History of Sacred Harp singing
Marini traces the earliest roots of Sacred Harp to the "country parish music" of early 18th century England. This form of rural church music evolved a number of the distinctive traits that were passed on from tradition to tradition, until they ultimately became part of Sacred Harp singing. These traits included the assignment of the melody to the tenors, harmonic structure emphasizing fourths and fifths, and the distinction between the ordinary four-part hymn, the anthem, and the fuguing tune. Several composers of this school, including Joseph Stephenson and Aaron Williams, are represented in the 1991 Edition of The Sacred Harp. For further information on the English roots of Sacred Harp music, see West gallery music.Around the mid-18th century, the forms and styles of English country parish music were introduced to America, notably in a new tunebook called Urania, published 1764 by the singing master James Lyon. This stimulus soon led to the development of a robust native school of composition, signaled by the 1770 publication of William Billings's The New England Psalm Singer, and then by a great number of new compositions by Billings and those who followed in his path. The work of these composers, sometimes called the "First New England School", forms a major part of the Sacred Harp to this day.

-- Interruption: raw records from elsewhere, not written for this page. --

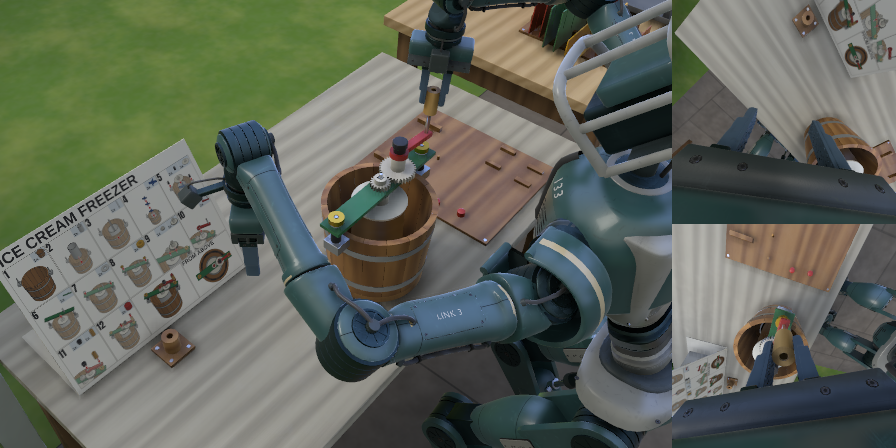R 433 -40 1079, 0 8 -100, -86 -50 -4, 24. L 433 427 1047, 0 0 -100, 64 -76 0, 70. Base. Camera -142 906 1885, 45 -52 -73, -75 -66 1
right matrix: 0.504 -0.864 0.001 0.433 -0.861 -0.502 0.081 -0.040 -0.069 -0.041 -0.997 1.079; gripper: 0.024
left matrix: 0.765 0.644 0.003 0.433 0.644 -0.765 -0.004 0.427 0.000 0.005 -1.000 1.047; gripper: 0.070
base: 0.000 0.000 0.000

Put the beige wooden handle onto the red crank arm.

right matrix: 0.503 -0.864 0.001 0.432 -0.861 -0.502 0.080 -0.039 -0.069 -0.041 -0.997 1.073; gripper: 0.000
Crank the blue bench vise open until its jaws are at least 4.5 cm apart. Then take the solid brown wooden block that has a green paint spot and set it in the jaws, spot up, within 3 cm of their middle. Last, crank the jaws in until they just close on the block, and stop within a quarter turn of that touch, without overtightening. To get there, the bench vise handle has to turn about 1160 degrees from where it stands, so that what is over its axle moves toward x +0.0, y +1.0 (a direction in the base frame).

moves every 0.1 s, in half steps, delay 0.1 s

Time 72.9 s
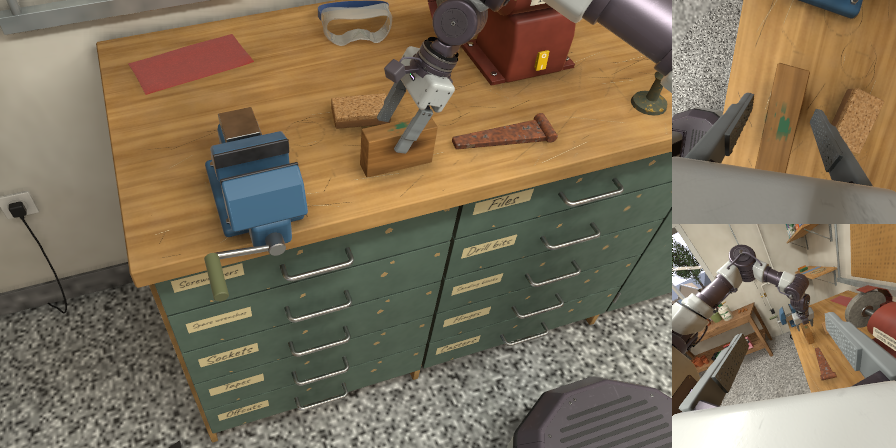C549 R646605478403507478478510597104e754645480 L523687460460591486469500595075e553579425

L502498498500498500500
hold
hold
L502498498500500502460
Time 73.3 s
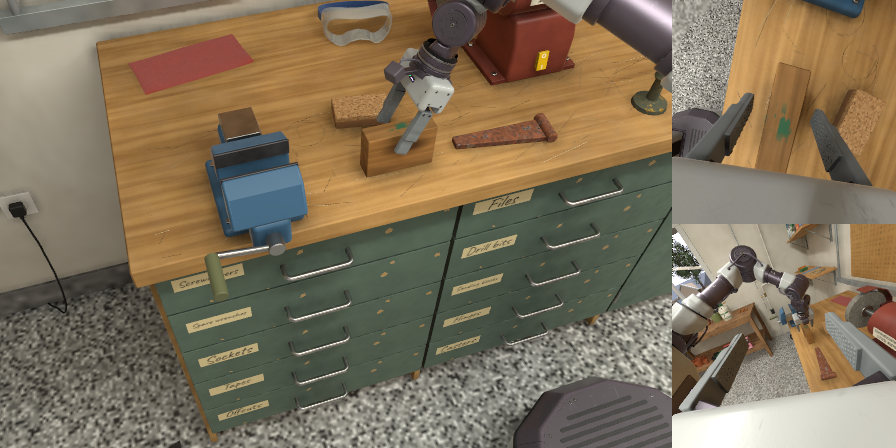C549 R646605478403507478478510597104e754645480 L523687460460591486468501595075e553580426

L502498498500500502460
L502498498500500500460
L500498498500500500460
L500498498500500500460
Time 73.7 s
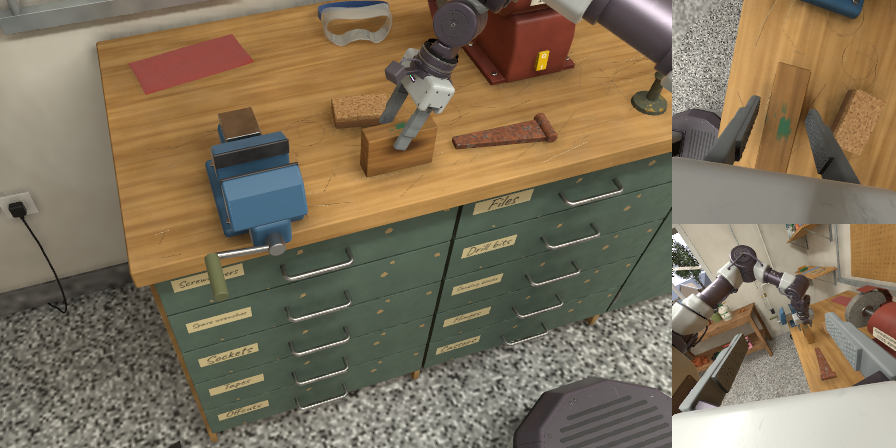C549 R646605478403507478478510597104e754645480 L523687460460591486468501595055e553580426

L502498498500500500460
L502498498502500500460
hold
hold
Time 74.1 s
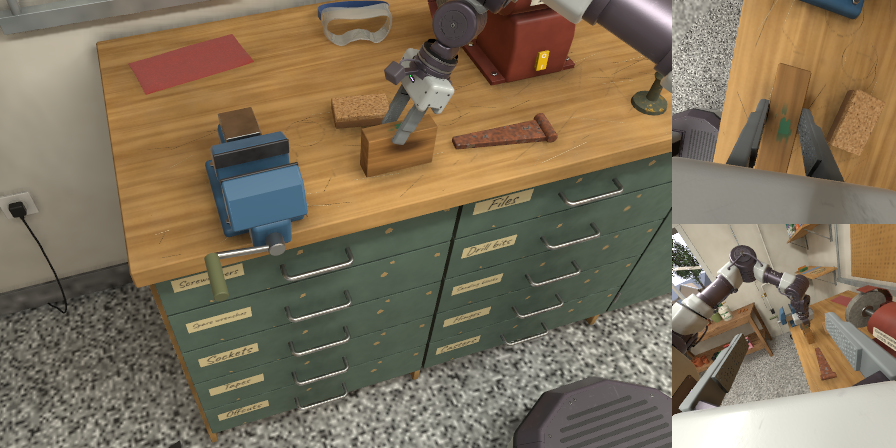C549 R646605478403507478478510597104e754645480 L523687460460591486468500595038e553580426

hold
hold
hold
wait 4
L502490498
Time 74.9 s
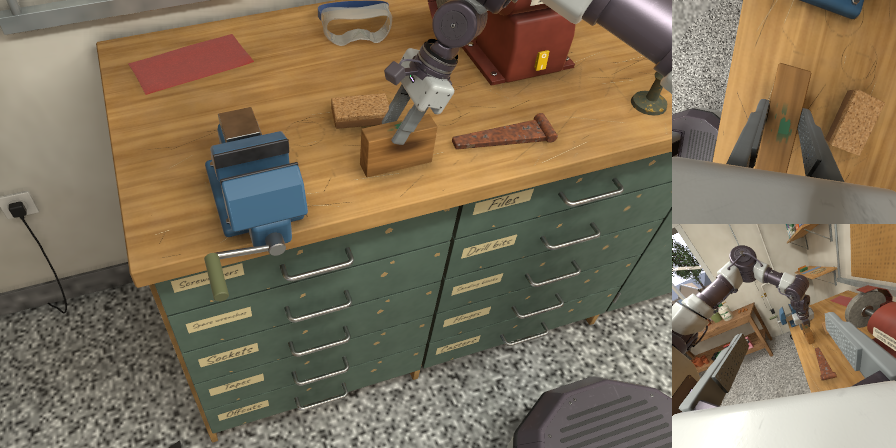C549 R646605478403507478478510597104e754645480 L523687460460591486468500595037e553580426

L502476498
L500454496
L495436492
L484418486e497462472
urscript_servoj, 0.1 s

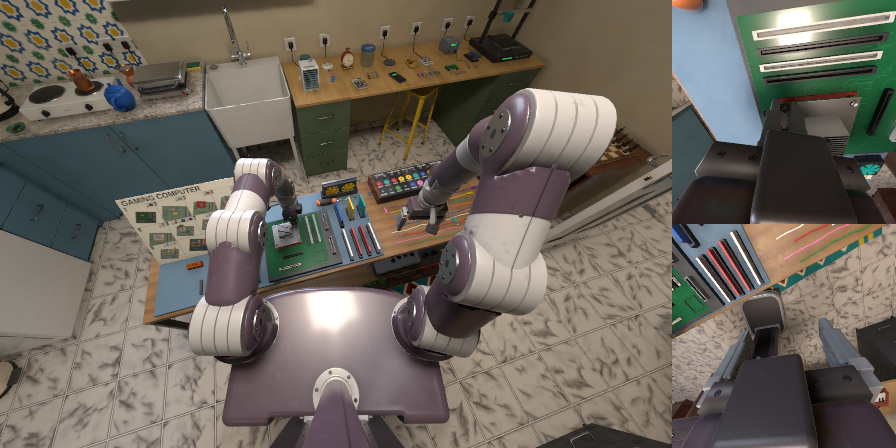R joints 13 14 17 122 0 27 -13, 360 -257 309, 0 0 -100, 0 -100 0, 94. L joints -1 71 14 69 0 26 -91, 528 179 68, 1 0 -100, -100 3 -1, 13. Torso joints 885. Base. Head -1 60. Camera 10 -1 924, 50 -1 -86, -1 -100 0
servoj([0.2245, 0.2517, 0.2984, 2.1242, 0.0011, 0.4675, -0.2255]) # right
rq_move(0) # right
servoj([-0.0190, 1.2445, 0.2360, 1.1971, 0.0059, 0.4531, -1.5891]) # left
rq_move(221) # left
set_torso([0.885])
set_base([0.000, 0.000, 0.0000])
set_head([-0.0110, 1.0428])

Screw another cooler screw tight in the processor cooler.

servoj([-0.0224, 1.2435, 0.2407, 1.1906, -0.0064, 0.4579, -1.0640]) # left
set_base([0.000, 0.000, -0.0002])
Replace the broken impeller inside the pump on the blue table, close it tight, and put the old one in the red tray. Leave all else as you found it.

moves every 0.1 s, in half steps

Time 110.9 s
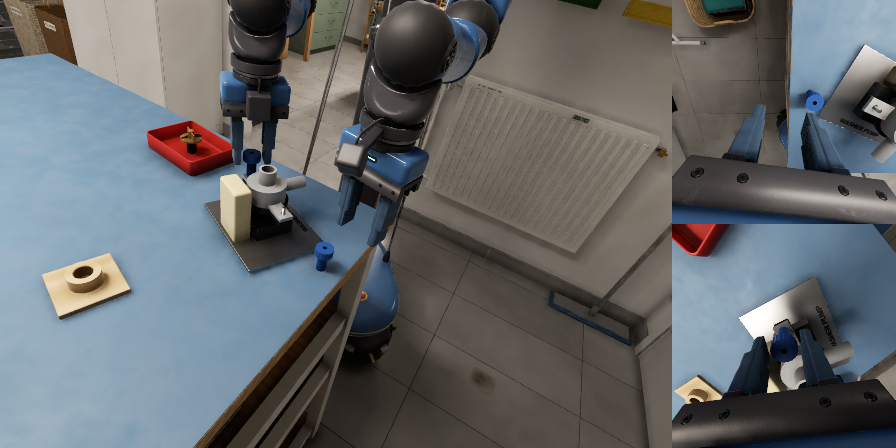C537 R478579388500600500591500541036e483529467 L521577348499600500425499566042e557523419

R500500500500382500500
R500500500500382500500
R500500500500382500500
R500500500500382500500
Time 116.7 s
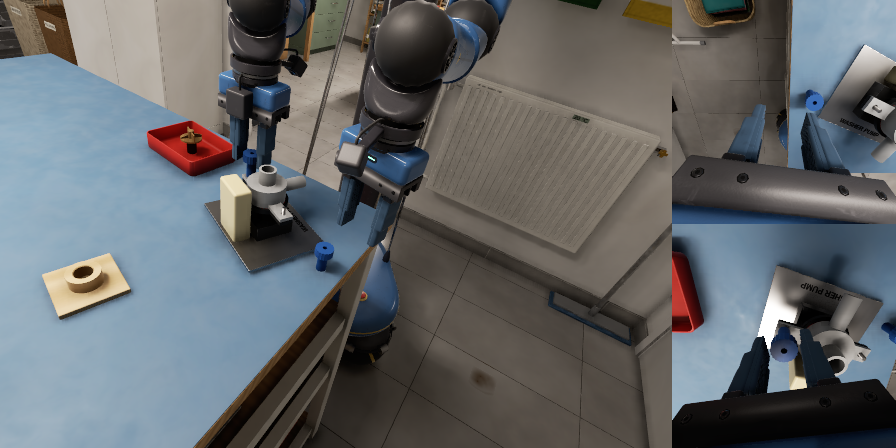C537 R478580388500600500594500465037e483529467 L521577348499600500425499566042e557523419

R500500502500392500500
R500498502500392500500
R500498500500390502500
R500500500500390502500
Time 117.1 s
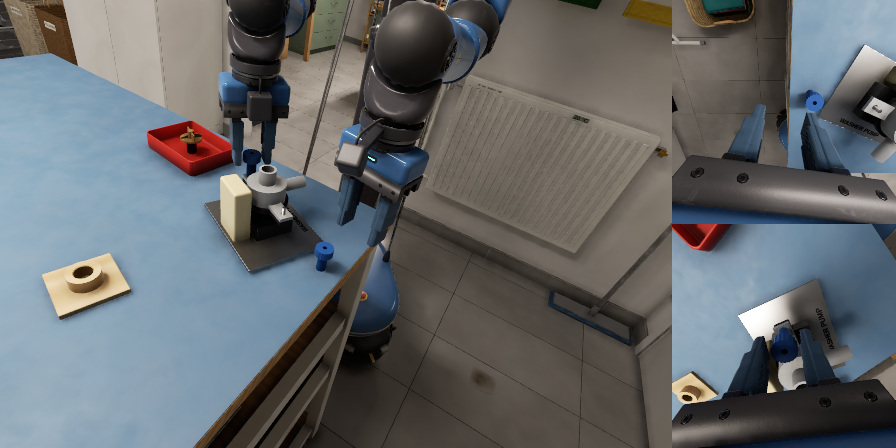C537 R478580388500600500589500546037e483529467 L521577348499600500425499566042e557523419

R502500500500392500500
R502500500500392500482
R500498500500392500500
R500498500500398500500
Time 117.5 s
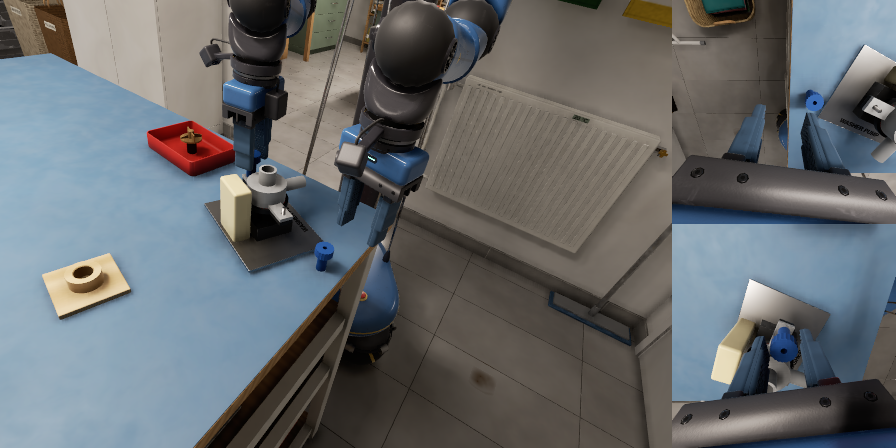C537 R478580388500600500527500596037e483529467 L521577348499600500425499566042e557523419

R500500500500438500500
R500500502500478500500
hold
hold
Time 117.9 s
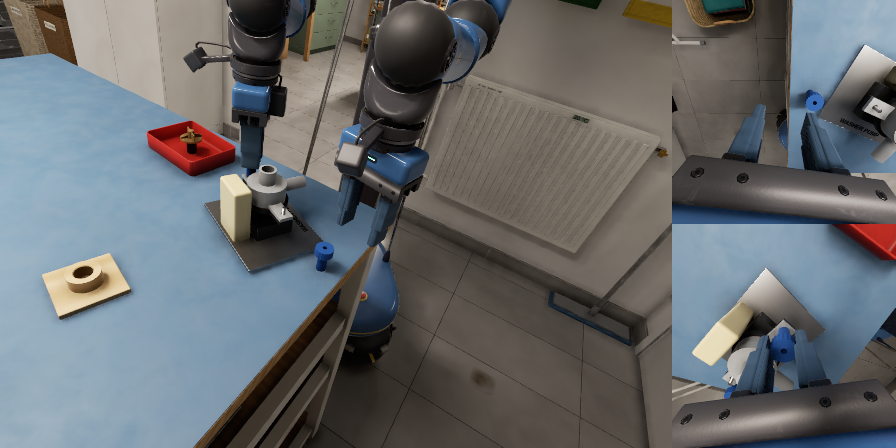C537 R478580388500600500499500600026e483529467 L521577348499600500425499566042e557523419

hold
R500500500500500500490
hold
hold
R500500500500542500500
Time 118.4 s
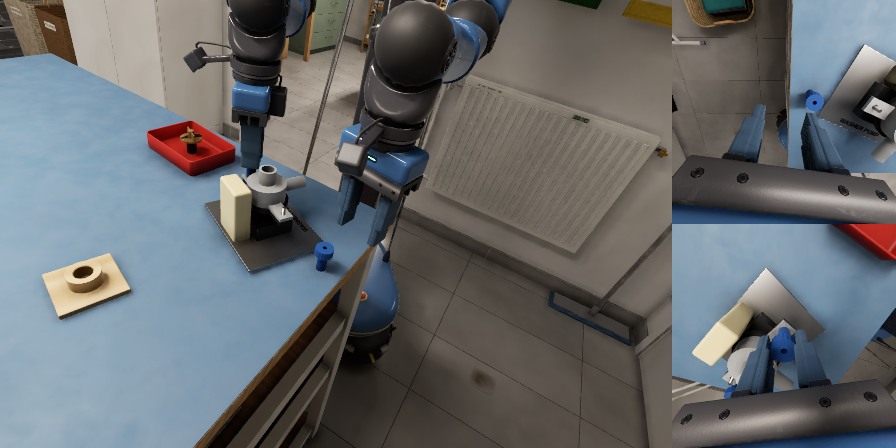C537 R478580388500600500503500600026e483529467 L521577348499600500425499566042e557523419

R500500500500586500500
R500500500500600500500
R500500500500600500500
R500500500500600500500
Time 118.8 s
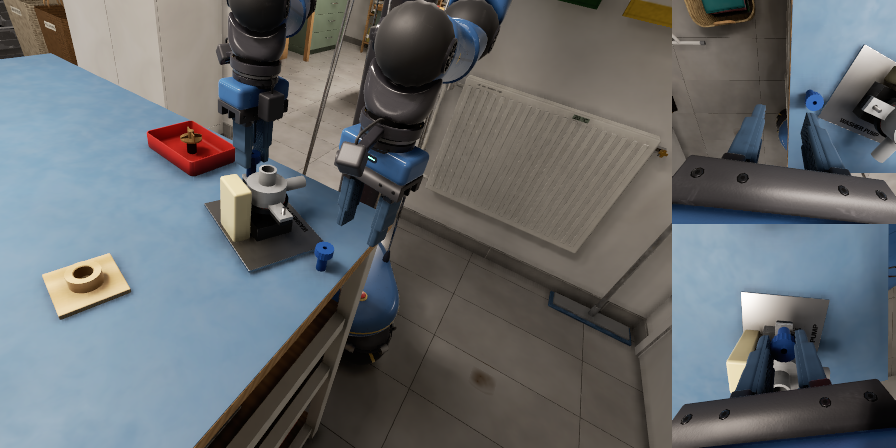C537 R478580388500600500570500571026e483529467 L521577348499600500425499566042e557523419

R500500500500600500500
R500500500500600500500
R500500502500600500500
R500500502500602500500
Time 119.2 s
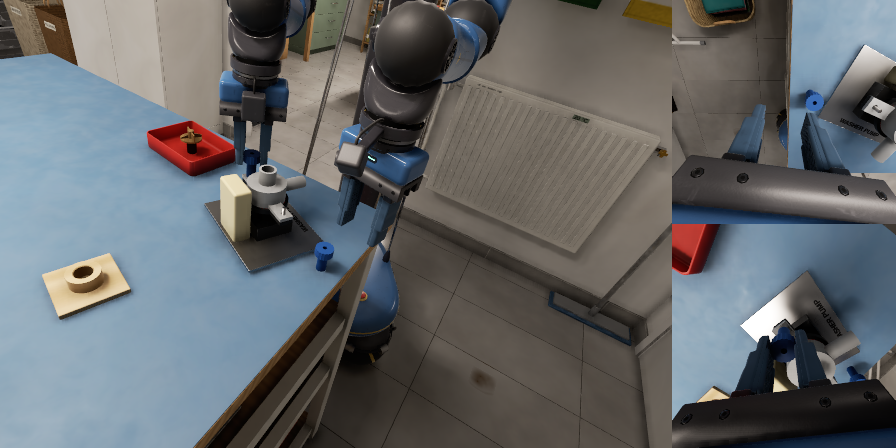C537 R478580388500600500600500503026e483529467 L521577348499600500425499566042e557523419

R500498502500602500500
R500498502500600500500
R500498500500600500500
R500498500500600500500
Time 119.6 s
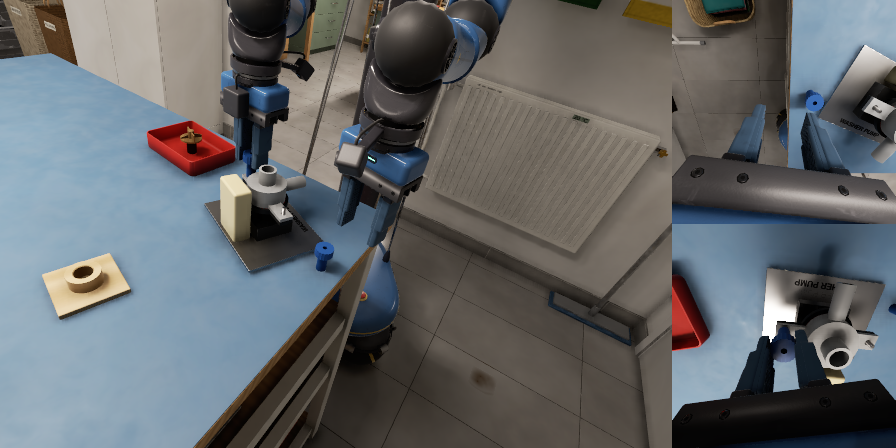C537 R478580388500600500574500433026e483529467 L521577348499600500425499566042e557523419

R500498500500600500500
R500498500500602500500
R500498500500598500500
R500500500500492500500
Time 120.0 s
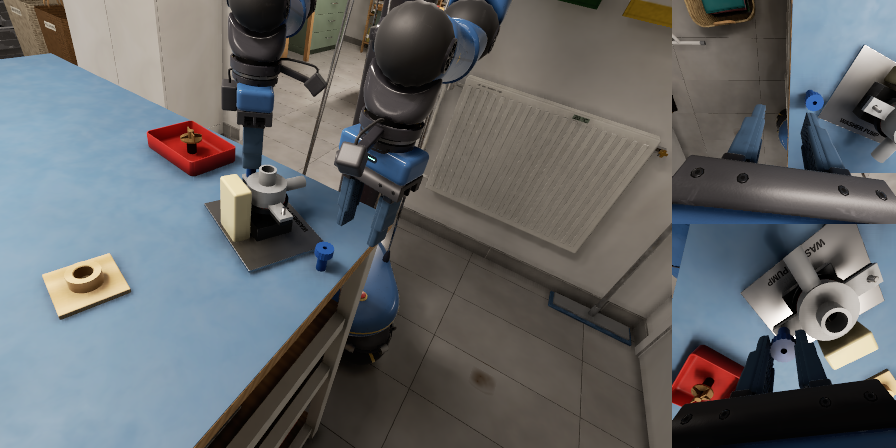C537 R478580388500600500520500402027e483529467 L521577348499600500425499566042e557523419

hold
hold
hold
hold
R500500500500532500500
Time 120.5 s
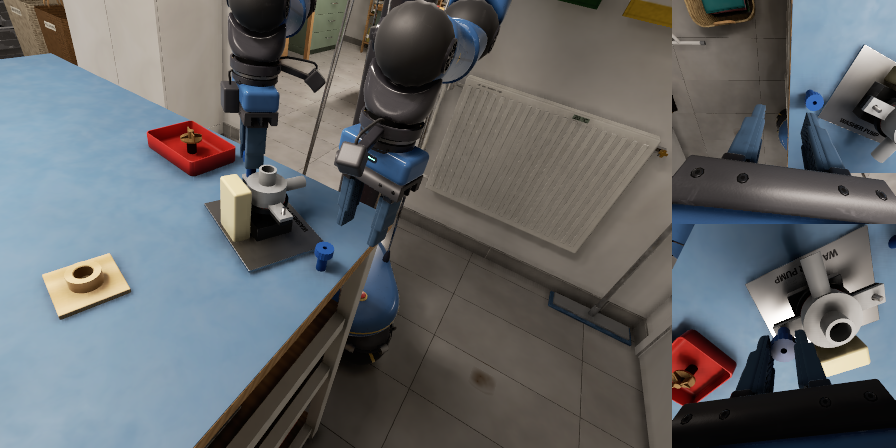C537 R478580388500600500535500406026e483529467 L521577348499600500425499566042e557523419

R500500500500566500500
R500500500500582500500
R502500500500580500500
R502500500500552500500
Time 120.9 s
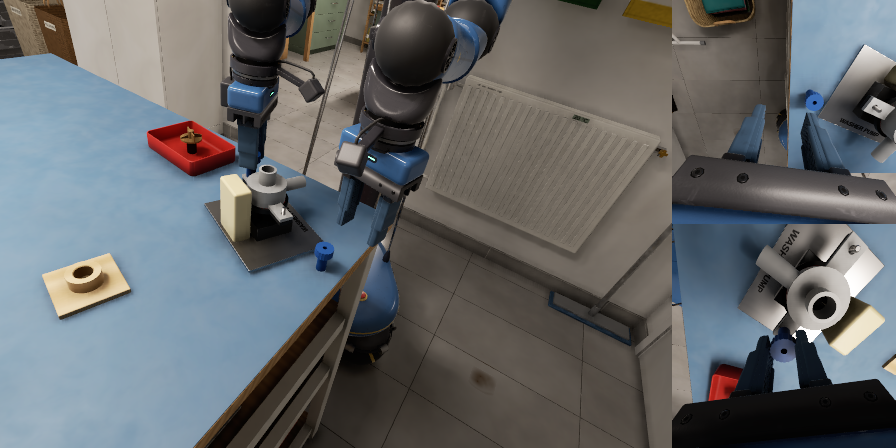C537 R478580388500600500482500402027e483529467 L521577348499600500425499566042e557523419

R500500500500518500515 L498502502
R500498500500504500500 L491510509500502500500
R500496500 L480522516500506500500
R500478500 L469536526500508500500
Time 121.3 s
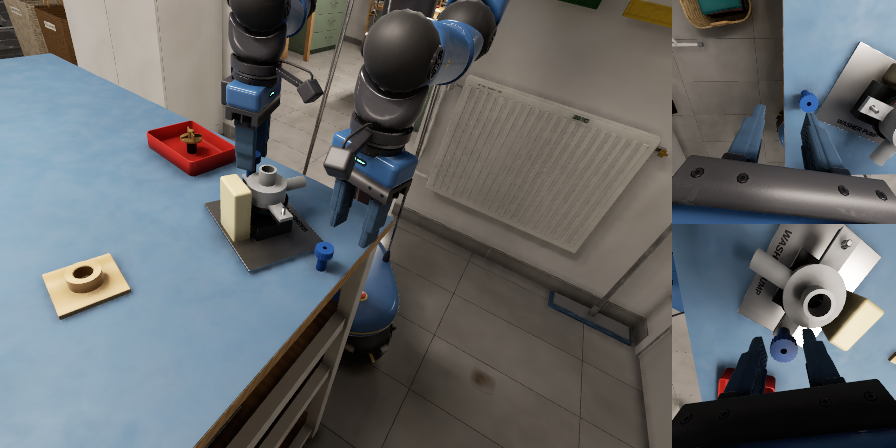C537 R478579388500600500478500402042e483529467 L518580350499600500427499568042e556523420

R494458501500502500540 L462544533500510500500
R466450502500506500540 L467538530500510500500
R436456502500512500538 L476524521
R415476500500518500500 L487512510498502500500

Billings and his followers worked as singing masters, who led singing schools. The purpose of these schools was to train young people in the correct singing of sacred music. This pedagogical movement flourished, and led ultimately to the invention of shape notes, which originated as a way to make the teaching of singing easier. The first shape note tunebook appeared in 1801: The Easy Instructor by William Smith and William Little. At first, Smith and Little's shapes competed with a rival system, created by Andrew Law in his The Musical Primer of 1803. Although this book came out two years later than Smith and Little's book, Law claimed earlier invention of shape notes. In his system, a square indicated fa, a circle sol, a triangle la and a diamond, mi. Law used the shaped notes without a musical staff. The Smith and Little shapes ultimately prevailed.
Shape notes became very popular, and during the first part of the nineteenth century, a whole series of shape note tunebooks appeared, many of which were widely distributed. As the population spread west and south, the tradition of shape note singing expanded geographically. Composition flourished, with the new music often drawing on the tradition of folk song for tunes and inspiration. Probably the most successful shape note book prior to The Sacred Harp was William Walker's Southern Harmony, published in 1835 and still in use today.
Even as they flourished and spread, shape notes and the kind of participatory music which they served came under attack. The critics were from the urban-based "better music" movement, spearheaded by Lowell Mason, which advocated a more "scientific" style of sacred music, more closely based on the harmonic styles of contemporaneous European music. The new style gradually prevailed. Shape notes and their music disappeared from the cities prior to the Civil War, and from the rural areas of the Northeast and Midwest in the following decades. However, they retained a haven in the rural South, which remained a fertile territory for the creation of new shapenote publications.